Quando se conta uma história, muita coisa é deixada com o outro, com quem ouve; portanto, é
importante ressaltar que, embora as histórias transmitam valores éticos, sedimentam conhecimento
e aconselham, e tudo isso só funciona se não for feito de maneira impositiva. Não funciona
contar uma história para ensinar que é feio bater ou morder o coleguinha, fugir da sala, sujar a
escola etc. É preciso fazer com que a criança pense, e não ditar regras por meio da literatura.

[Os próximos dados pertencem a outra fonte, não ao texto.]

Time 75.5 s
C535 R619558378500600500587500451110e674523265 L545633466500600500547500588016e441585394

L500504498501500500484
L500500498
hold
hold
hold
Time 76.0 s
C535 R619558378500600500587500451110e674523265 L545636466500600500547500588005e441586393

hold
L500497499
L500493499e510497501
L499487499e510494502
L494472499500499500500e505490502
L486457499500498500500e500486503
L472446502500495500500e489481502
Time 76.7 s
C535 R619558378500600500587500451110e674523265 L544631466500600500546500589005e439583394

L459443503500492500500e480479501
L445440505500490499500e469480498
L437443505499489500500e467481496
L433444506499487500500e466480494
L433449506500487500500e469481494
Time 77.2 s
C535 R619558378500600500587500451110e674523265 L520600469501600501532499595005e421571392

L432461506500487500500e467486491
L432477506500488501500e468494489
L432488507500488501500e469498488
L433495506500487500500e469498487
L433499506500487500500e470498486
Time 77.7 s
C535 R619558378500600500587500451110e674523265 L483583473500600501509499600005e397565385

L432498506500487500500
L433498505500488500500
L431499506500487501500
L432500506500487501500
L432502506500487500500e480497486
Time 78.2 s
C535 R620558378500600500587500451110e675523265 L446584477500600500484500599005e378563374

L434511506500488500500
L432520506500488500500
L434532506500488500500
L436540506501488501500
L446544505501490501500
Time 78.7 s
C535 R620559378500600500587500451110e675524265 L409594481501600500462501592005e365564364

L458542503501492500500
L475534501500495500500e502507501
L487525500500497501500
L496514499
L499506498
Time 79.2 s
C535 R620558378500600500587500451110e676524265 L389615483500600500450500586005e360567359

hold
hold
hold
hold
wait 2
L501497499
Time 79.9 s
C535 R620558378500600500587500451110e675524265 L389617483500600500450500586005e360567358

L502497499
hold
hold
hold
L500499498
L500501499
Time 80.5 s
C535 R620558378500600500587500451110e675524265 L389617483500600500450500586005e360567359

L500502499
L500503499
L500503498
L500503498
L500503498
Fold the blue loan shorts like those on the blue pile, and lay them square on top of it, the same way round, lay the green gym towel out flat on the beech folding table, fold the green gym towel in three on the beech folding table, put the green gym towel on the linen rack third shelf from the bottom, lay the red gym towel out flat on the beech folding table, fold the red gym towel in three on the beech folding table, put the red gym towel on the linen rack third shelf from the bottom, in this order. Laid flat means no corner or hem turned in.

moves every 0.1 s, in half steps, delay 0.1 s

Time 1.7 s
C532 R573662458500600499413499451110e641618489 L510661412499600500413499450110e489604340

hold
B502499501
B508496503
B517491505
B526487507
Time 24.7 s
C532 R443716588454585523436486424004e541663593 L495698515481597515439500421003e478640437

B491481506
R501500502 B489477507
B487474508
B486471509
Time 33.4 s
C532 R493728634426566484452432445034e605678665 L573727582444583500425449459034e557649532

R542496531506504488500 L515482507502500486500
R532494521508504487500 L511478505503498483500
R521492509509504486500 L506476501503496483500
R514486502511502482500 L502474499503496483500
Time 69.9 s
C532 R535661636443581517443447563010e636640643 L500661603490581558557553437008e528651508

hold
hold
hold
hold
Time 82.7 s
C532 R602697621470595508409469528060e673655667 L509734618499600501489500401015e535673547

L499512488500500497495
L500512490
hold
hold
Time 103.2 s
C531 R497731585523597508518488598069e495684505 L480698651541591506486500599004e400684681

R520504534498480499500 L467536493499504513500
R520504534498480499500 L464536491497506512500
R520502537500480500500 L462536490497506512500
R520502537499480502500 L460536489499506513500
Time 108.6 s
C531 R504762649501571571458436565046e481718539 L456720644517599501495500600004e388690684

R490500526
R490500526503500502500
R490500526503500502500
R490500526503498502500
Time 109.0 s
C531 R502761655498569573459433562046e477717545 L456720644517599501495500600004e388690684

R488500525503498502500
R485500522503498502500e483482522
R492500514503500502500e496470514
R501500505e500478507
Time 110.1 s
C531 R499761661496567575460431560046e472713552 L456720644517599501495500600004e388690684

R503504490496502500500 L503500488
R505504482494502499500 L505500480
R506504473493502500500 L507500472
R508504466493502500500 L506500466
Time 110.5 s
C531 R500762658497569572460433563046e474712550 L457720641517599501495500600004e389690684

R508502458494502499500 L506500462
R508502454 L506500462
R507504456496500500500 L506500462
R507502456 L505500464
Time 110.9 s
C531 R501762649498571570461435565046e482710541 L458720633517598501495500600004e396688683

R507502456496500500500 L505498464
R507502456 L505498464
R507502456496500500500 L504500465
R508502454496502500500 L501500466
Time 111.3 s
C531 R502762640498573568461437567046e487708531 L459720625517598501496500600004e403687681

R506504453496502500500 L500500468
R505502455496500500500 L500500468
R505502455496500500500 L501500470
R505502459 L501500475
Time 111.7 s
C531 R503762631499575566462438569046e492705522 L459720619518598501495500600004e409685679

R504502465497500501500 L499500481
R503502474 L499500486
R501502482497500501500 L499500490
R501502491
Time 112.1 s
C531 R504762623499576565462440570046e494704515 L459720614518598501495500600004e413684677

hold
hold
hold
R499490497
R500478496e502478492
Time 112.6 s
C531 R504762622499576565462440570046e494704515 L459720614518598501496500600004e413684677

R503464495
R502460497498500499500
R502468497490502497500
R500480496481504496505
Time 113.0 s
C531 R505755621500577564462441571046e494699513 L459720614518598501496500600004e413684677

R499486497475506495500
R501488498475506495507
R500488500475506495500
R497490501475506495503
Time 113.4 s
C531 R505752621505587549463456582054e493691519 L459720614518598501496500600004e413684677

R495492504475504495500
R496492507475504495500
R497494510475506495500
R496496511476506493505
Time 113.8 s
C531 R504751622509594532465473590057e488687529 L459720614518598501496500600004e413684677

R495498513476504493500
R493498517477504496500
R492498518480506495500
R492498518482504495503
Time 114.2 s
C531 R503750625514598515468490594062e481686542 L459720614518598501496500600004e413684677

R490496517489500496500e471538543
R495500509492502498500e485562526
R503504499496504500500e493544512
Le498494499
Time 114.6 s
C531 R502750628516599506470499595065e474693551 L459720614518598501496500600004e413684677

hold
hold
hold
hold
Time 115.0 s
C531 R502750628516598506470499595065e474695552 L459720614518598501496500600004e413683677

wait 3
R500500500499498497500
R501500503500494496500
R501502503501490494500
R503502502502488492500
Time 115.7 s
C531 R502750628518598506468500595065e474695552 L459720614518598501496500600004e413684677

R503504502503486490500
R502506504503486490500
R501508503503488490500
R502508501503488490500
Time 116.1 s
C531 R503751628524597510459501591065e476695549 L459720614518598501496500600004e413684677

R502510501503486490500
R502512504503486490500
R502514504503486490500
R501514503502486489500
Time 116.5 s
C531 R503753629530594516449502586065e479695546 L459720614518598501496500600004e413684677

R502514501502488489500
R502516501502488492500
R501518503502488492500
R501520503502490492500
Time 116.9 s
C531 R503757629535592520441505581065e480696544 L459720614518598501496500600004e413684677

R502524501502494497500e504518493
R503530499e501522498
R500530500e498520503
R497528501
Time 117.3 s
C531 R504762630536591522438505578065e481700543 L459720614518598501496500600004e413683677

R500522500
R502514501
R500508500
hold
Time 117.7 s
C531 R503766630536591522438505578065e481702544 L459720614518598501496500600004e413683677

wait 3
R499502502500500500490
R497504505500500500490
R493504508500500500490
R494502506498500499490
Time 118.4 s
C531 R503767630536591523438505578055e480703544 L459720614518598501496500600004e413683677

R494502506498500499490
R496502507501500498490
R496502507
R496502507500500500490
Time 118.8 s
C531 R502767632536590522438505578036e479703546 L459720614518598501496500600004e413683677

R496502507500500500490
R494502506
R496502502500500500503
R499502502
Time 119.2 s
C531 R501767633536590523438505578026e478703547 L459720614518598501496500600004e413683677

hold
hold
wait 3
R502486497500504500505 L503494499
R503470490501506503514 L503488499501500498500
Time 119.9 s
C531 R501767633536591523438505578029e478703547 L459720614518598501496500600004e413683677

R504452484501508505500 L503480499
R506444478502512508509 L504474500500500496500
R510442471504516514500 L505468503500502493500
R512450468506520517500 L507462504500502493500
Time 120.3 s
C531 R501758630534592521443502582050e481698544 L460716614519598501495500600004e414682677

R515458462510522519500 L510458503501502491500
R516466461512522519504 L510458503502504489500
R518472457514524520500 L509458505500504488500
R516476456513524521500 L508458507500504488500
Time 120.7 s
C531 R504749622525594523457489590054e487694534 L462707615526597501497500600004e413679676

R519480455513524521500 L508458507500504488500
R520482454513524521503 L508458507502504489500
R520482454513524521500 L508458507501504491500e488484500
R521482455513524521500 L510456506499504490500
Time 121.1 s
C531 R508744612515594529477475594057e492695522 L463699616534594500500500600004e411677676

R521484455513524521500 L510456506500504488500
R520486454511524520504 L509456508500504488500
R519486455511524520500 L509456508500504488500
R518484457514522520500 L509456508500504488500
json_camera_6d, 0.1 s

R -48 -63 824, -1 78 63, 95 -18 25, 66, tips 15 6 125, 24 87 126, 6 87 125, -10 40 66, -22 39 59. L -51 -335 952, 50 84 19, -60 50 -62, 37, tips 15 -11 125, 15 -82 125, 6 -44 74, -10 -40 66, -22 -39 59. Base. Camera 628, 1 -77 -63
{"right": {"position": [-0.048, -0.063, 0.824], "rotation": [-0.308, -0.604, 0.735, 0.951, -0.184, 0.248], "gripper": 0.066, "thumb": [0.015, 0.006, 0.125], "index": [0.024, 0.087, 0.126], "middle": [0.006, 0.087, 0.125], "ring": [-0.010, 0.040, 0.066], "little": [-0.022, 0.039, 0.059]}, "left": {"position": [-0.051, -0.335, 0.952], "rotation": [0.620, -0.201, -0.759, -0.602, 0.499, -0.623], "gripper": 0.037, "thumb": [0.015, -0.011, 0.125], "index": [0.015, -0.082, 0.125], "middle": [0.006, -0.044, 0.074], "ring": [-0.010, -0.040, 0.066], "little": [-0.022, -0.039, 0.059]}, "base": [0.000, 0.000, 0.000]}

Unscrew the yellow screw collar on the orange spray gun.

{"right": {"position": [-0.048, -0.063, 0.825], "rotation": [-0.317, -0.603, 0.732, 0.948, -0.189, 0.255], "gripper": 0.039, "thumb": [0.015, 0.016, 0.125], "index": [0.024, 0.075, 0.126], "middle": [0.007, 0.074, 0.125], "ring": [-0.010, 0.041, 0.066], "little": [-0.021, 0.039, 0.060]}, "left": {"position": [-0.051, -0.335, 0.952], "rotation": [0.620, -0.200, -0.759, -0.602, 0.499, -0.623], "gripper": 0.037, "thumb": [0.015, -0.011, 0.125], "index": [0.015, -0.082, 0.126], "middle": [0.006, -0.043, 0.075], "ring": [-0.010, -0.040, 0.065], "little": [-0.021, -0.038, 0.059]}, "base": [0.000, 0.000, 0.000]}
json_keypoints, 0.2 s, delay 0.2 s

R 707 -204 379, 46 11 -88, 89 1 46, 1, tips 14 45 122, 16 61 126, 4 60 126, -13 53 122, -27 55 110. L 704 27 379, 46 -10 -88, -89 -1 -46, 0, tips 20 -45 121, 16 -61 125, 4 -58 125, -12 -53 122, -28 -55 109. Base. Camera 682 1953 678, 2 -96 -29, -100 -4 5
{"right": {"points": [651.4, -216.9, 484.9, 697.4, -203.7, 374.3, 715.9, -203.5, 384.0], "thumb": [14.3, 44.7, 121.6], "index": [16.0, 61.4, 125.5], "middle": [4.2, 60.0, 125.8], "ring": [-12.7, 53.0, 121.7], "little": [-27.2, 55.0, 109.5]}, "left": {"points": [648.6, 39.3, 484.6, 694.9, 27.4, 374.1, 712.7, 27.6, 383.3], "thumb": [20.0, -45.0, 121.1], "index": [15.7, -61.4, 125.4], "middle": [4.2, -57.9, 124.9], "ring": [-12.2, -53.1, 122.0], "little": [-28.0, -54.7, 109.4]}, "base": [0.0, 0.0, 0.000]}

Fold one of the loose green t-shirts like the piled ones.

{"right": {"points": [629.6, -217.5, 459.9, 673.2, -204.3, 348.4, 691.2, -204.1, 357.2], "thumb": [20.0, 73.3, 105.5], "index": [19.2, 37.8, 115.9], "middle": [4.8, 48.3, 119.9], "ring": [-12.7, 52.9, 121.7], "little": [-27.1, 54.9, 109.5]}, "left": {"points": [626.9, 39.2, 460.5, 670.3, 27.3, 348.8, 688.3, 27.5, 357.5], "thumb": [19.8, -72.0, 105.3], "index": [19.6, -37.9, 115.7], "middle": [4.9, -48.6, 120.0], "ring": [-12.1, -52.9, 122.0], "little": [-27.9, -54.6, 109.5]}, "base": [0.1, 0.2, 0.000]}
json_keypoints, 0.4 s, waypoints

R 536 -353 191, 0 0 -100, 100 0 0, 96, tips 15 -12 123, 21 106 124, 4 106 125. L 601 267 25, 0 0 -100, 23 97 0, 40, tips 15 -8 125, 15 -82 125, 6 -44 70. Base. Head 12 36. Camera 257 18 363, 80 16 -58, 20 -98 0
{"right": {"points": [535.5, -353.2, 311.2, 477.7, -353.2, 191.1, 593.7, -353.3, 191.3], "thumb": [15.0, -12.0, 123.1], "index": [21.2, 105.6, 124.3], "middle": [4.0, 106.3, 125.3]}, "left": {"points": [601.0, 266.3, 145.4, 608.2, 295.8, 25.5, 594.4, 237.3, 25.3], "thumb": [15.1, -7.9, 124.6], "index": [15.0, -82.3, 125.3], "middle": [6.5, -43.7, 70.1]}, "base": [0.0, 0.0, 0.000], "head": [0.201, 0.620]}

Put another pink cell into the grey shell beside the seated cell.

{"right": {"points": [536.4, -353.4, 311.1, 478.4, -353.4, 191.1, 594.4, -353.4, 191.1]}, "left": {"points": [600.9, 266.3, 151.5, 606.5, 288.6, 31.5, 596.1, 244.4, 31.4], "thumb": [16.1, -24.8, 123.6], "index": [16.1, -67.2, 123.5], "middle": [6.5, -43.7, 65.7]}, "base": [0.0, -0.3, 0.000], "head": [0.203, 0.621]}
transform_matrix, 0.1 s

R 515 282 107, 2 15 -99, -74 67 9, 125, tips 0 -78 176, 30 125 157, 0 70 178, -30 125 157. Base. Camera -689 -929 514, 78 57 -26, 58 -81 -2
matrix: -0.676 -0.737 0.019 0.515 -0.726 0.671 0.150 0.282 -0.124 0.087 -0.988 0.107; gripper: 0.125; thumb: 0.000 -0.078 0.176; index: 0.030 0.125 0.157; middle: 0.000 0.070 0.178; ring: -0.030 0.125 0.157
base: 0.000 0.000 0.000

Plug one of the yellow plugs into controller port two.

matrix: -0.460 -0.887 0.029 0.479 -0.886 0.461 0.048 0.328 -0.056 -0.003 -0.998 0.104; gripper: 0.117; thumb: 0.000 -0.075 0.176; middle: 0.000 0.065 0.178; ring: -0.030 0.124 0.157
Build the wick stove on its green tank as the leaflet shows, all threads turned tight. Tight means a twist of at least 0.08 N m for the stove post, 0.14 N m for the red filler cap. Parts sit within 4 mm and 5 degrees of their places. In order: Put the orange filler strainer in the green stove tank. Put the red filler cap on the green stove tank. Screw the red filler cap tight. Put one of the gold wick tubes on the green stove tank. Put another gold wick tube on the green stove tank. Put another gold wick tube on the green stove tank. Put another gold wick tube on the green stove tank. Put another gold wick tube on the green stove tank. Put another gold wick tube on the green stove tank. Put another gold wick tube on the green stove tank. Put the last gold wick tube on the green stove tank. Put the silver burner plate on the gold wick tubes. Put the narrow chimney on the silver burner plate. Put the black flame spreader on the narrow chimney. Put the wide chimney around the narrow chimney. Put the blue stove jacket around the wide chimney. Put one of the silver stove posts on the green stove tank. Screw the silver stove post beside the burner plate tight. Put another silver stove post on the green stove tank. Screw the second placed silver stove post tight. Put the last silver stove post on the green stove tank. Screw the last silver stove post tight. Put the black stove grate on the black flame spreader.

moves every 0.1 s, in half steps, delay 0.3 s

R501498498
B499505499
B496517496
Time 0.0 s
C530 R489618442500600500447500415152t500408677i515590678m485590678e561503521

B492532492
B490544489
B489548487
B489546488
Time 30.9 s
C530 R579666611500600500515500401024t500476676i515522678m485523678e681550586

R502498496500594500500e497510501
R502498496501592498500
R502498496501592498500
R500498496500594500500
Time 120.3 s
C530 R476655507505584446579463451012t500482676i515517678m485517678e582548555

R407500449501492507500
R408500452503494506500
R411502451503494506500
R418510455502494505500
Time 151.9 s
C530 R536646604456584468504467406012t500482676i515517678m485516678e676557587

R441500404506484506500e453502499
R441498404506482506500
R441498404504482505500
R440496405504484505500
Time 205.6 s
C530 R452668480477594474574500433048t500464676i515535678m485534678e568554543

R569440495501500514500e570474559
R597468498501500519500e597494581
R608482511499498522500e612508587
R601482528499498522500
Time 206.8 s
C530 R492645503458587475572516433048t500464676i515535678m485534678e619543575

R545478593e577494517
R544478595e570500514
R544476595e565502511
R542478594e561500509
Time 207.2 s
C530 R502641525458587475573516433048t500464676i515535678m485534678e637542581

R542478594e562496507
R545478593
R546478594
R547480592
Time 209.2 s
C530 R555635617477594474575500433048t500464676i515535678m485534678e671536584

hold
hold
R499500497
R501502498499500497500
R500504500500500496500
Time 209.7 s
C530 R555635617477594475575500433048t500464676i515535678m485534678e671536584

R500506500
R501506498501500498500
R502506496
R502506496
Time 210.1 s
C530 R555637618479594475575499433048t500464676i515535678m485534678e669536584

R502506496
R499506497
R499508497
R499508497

Acreditamos em uma solução para que esses momentos possam ser esperados com ansiedade
pelas crianças e, também, pelo professor. A escola poderia deixar de investir no “hábito” de ler e
investir no “gosto”, no prazer que a própria criança a cada leitura acrescentaria mais e mais
(VILLARDI, 1997, p. 9). A literatura infantil como uma forma agradável e ativa de lazer tem um
papel relevante na formação de um indivíduo crítico e criativo. Daí a importância da nossa
atuação como educadores na formação dessas crianças. Devemos nos empenhar ao máximo
para que o primeiro contato da criança com os livros seja de prazer, uma relação agradável que
estimule sua criatividade, enriquecendo sua imaginação e conseqüentemente contribuindo em
sua formação como leitor para a vida toda.